His hand slid across the ground, toward the sound of her voice, the fingers twitching.
Maybe he was dehydrated. The day had been hot, though the night would be cold; that was the way fall was in Oklahoma.
"I'll be right back," she said.
She straightened up, paused as dizziness took her because of the sudden change of position, then walked quickly back to her house. She went to the messy kitchen and fetched a plastic glass. She filled it water from the tap, and carried it out.
The man had not moved. She sat down beside his head, set the water down in a snug depression, and reached for him. "I'm back," she said. "I brought you water. Can you drink it?"

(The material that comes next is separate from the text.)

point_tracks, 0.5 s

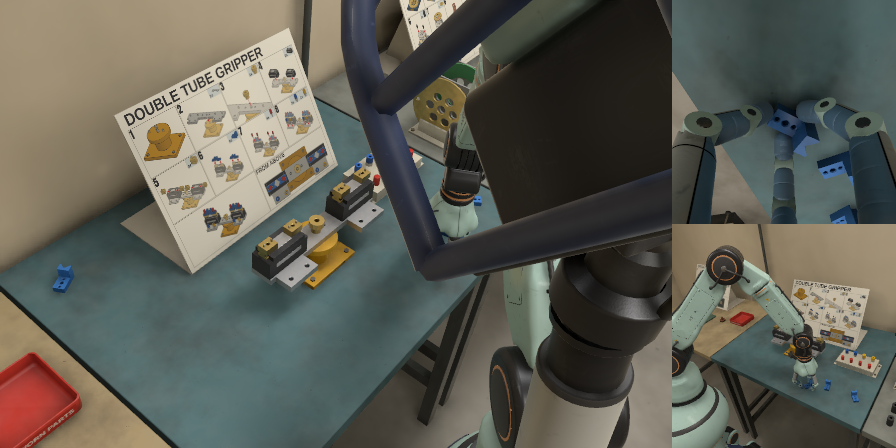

He tried to raise his head again. She put her hands on it and lifted; then she scooted on her bottom so that she could set his head in her lap. She held it tilted up, then reached for the glass. It was a stretch, and she had to lean over his head. Her bosom actually touched his hair. He did not seem to notice, but the contact sent new waves of speculation through her. Wasn't this the way the Little Mermaid had rescued the drowning prince? Holding him close, helping him survive—until he recovered and married somebody else, never realizing what he owed to the mermaid. The tragedy of not even knowing!
She got the glass and brought it to his face, which was now propped against her front. "Water," she murmured. "Water. Drink. Water." She touched his mouth and tilted the glass.
Suddenly he realized what it was. Eagerly he sipped. She tilted further, spilling some, but he managed to drink most of it. She had been right!